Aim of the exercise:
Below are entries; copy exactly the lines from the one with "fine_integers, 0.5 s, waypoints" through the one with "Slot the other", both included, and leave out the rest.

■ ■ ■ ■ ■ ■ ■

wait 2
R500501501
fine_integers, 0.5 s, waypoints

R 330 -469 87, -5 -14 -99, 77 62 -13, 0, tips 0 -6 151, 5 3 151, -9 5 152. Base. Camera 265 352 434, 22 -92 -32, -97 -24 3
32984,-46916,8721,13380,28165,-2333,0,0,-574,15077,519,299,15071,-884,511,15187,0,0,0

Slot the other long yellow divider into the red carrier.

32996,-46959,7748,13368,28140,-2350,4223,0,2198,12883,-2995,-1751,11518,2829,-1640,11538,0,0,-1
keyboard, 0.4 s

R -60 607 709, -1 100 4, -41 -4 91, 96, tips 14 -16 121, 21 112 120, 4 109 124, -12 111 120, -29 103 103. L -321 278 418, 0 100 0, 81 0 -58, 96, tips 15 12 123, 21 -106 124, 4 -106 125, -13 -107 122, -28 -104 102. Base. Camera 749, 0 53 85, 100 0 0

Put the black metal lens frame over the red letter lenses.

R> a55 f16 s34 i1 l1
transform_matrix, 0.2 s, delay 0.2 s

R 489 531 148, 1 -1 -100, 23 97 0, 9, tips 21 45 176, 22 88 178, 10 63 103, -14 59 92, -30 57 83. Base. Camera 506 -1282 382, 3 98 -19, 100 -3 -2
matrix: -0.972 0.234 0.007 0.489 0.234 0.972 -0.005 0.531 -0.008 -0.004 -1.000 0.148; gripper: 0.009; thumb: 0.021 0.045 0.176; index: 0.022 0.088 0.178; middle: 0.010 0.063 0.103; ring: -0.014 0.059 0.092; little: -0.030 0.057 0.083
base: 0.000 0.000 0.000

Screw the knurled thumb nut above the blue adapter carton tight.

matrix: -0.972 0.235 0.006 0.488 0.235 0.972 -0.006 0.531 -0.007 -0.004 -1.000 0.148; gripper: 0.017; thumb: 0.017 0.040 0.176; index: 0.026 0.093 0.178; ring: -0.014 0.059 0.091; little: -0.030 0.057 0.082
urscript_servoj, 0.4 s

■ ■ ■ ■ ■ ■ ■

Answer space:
fine_integers, 0.5 s, waypoints

R 330 -469 87, -5 -14 -99, 77 62 -13, 0, tips 0 -6 151, 5 3 151, -9 5 152. Base. Camera 265 352 434, 22 -92 -32, -97 -24 3
32984,-46916,8721,13380,28165,-2333,0,0,-574,15077,519,299,15071,-884,511,15187,0,0,0

Slot the other long yellow divider into the red carrier.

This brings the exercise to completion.